Oh boy I can't wait for the next time I got that deep. So much better than any drug. Before the meditation I felt so much pain in my back and tension all over. It's all gone now and I'm really happy about that.

I wish this kind of experience on everyone.

Em said...

How wonderful! Congratulations and keep doing what you're doing!

I would suggest you try Yoga Nidra, I think you would enjoy it greatly :)

The experience you had is unique, however I know what feeling you're talking about. You may have entered into Theta brainwaves - waking lucid dreaming. This can make pain lessen or vanish for a time, as your body goes into deep relaxation, therefore muscle tension related pain - or even nervous system pain - is lessened. During this time you may also feel very refreshed, like a good night's sleep in only a couple of hours of meditation. This is due to the healing of Theta and Delta waves.

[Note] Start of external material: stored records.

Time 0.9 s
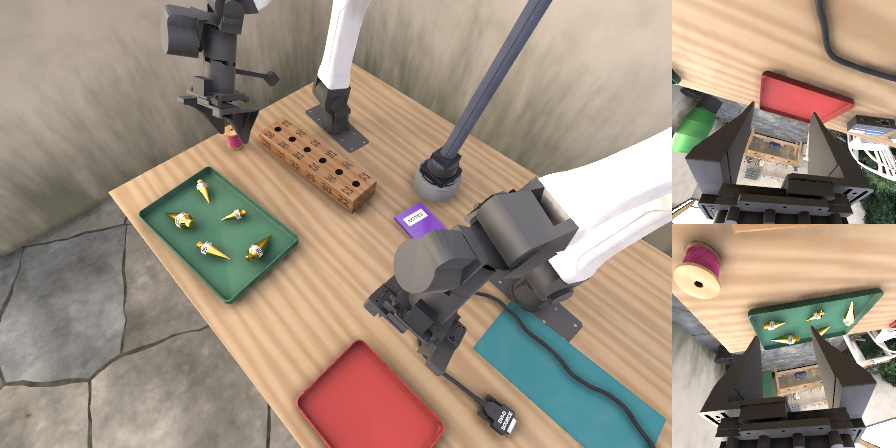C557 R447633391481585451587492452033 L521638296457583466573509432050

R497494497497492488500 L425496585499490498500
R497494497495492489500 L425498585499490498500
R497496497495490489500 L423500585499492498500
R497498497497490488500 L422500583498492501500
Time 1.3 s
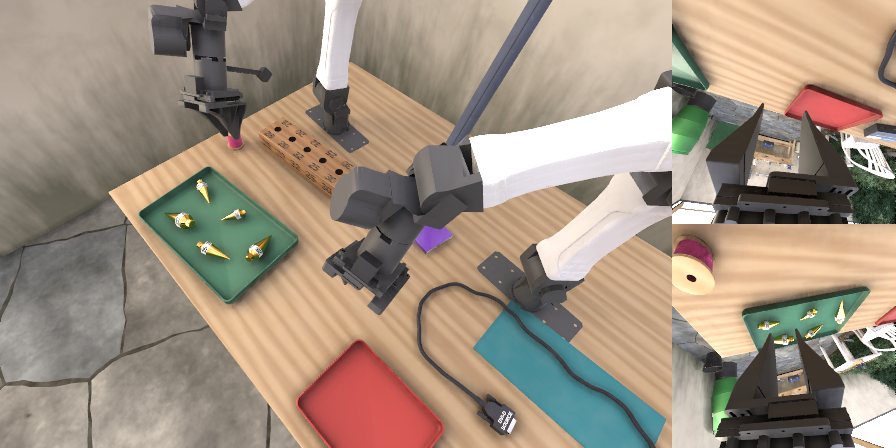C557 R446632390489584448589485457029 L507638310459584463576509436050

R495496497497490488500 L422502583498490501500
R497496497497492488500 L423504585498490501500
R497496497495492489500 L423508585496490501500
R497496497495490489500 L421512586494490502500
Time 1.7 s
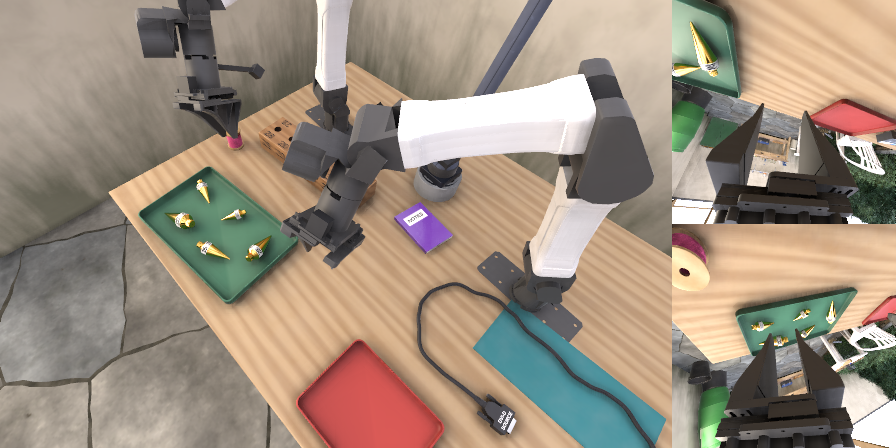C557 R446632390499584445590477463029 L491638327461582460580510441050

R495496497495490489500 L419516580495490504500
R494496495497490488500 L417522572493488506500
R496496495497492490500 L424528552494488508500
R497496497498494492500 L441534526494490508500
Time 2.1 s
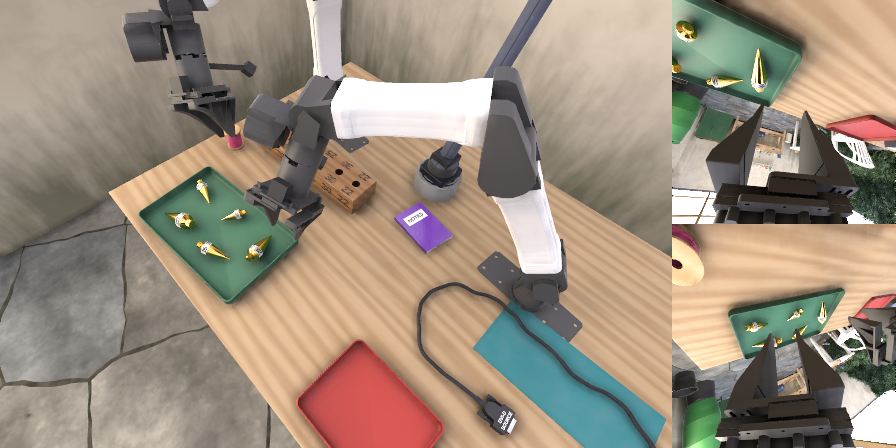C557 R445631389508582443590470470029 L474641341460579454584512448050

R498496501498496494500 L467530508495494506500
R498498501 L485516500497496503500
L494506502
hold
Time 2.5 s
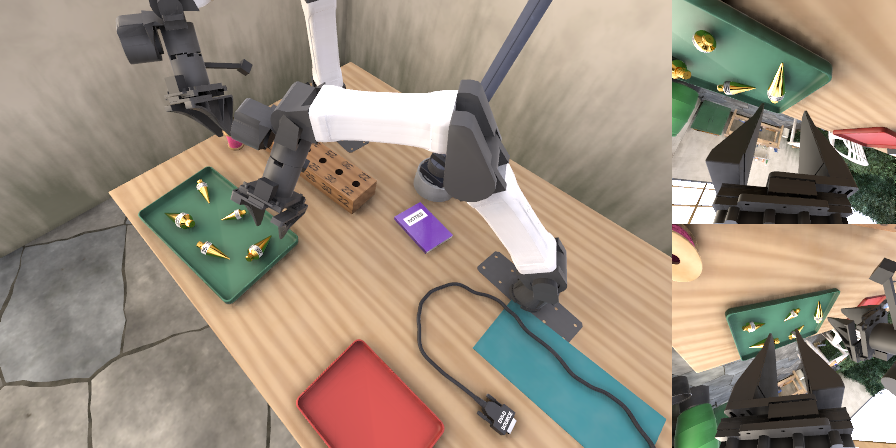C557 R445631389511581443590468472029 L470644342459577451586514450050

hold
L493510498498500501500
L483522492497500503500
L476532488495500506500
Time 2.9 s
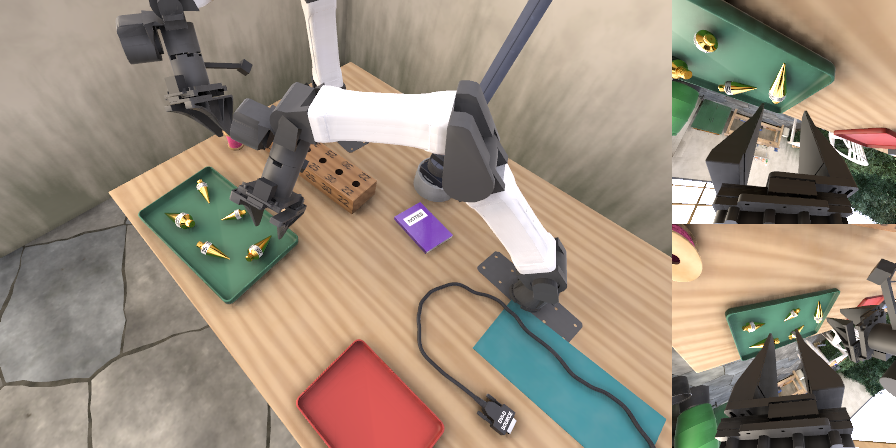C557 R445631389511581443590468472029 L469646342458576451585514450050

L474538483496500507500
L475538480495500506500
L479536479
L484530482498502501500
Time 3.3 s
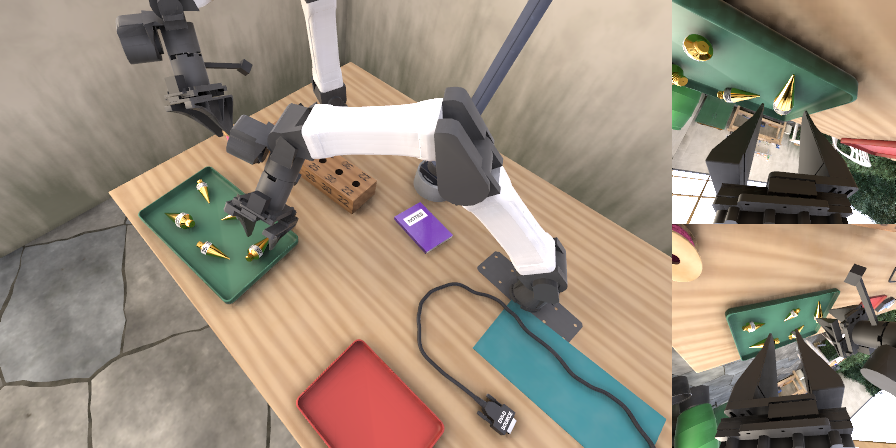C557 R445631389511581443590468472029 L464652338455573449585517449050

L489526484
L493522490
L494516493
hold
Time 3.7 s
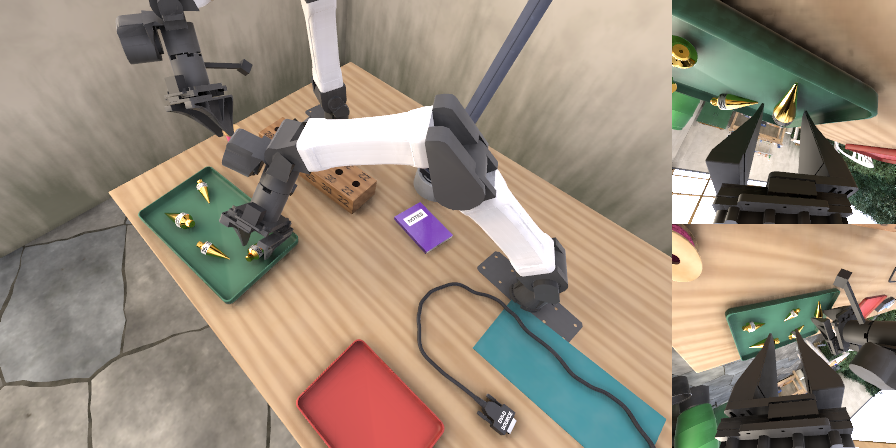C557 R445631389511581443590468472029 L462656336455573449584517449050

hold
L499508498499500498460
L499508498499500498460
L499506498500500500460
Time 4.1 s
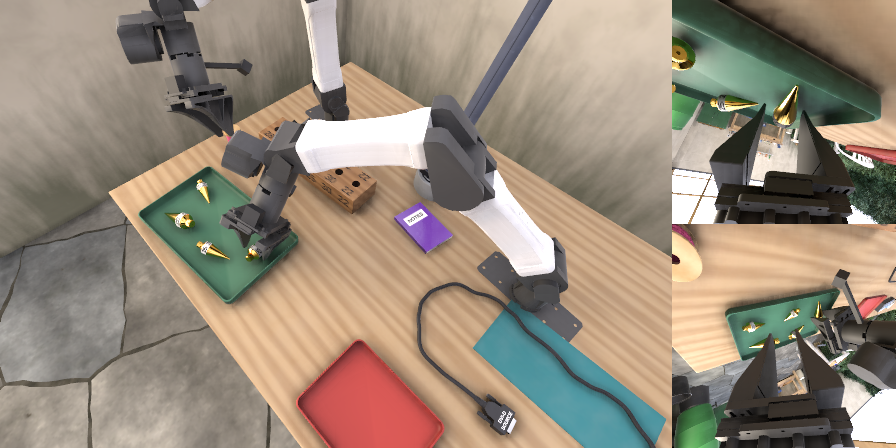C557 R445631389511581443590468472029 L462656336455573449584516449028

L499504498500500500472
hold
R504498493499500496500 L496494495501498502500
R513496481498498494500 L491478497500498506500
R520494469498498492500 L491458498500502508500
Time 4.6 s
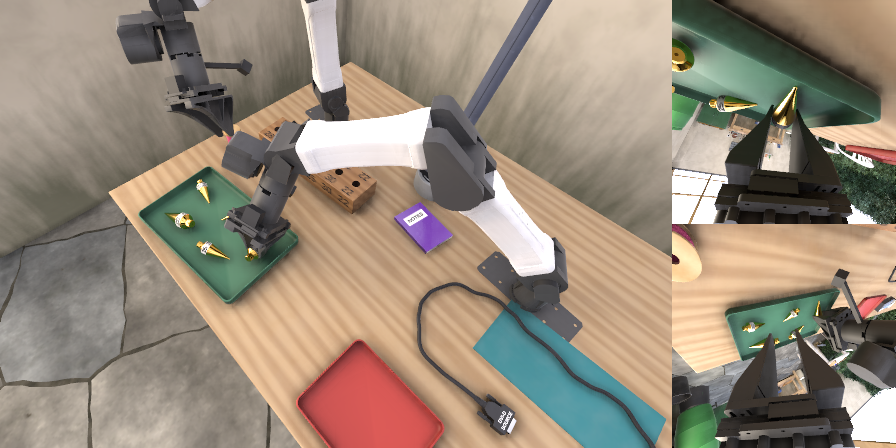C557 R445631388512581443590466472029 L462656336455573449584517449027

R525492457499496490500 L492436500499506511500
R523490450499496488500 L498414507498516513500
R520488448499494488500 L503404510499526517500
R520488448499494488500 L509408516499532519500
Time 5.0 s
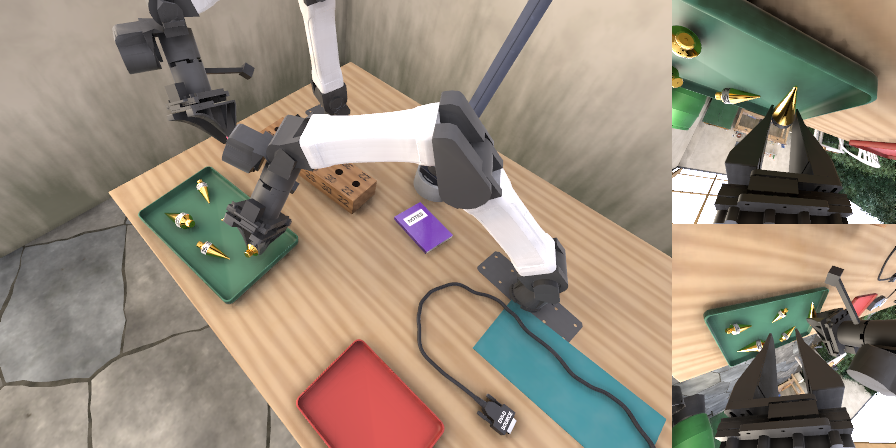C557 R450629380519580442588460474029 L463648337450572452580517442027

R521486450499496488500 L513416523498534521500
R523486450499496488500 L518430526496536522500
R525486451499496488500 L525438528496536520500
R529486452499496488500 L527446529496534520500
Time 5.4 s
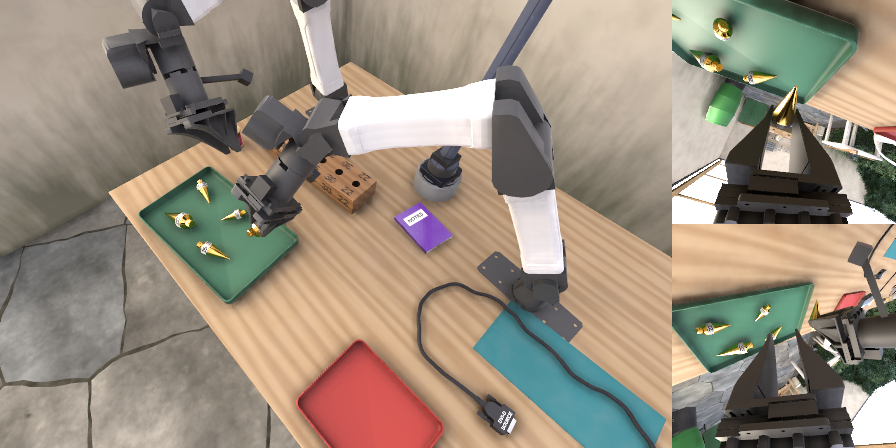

Of course this is it in a nutshell, I could go on for hours on the wonders of altered states.

Hugs to you, and come back to tell us more when you have a chance :)

Emilie

Anonymous said...

Hi Em,

I just popped back to see if you responded and I'm happy you did! I actually didn't even bookmark your site because I was so excited to try and re-enter the state again, so I'm happy I was able to find your site again :) Well, I was able to re-enter the state about 1 hour after, and it was very quickly achieved. However, the intensity was not nearly the same and there was much more 'heavyness' and some kinda of deep cellular pain associated with the second experience so I cut it short thinking that maybe I was overdoing it for a first timer. My meditations since then have been very uninteresting, with a lot of mental 'noise' that I can't seem to clear. I'm recalling now the two main enemies of meditation are: fear and expectation... so I suppose I need to just chill out and do something more light-hearted like making lists of things I'm grateful for.

Thanks for the yoga nidra recomendation. I'll check it out. Oh, by the way, I was using the meditation society of australia podcast lesson 10 when I had the 'experience' above. I'm a total beginner at this, and am so grateful for those podcast lessons because they have really helped guide me.